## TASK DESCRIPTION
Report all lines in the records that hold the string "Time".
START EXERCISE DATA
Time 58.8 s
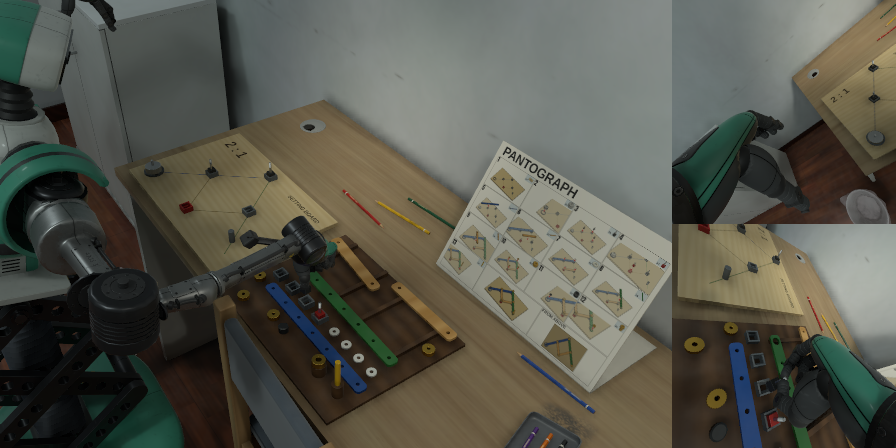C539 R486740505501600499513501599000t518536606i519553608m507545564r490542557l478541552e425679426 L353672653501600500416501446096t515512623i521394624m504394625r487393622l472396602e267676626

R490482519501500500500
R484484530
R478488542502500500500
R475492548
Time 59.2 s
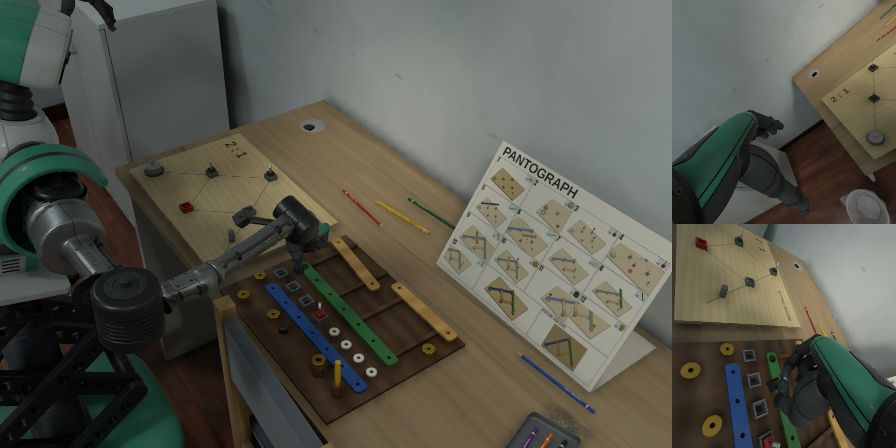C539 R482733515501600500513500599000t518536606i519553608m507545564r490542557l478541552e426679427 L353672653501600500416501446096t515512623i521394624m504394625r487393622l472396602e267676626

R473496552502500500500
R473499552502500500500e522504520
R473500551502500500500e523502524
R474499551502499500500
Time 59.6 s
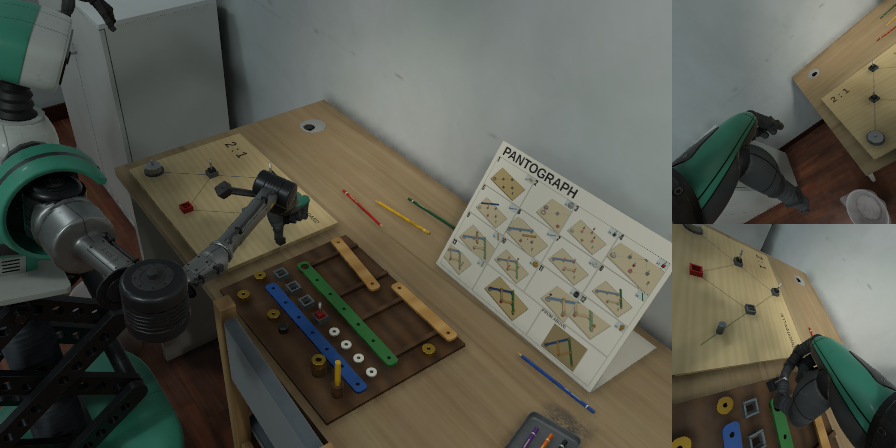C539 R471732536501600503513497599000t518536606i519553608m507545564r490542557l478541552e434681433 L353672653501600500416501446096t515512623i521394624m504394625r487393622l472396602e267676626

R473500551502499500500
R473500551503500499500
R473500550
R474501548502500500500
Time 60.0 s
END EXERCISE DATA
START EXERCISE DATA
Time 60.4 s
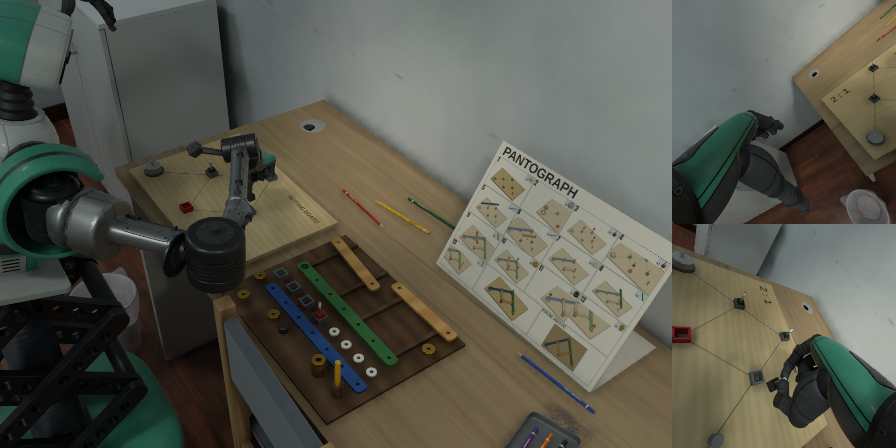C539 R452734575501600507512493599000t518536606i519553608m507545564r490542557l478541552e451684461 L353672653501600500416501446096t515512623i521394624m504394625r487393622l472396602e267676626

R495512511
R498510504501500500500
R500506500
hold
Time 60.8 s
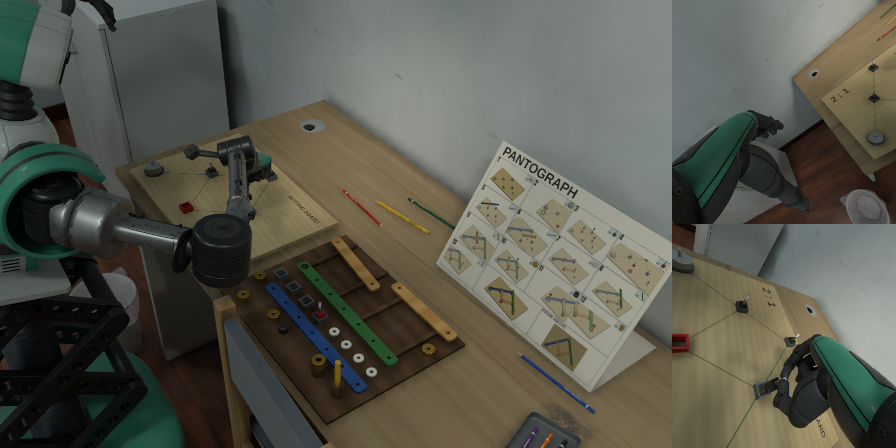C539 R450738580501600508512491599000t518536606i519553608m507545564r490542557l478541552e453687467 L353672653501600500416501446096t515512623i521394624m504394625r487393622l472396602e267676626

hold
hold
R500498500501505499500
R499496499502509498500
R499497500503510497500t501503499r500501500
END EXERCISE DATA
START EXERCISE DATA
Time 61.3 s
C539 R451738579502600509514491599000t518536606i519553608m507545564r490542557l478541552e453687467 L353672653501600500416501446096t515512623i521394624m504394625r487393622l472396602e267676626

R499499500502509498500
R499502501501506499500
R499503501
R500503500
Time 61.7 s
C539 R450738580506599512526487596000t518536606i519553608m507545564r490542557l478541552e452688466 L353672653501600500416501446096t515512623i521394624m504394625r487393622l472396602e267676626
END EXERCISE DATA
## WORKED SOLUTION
Time 58.8 s
Time 59.2 s
Time 59.6 s
Time 60.0 s
Time 60.4 s
Time 60.8 s
Time 61.3 s
Time 61.7 s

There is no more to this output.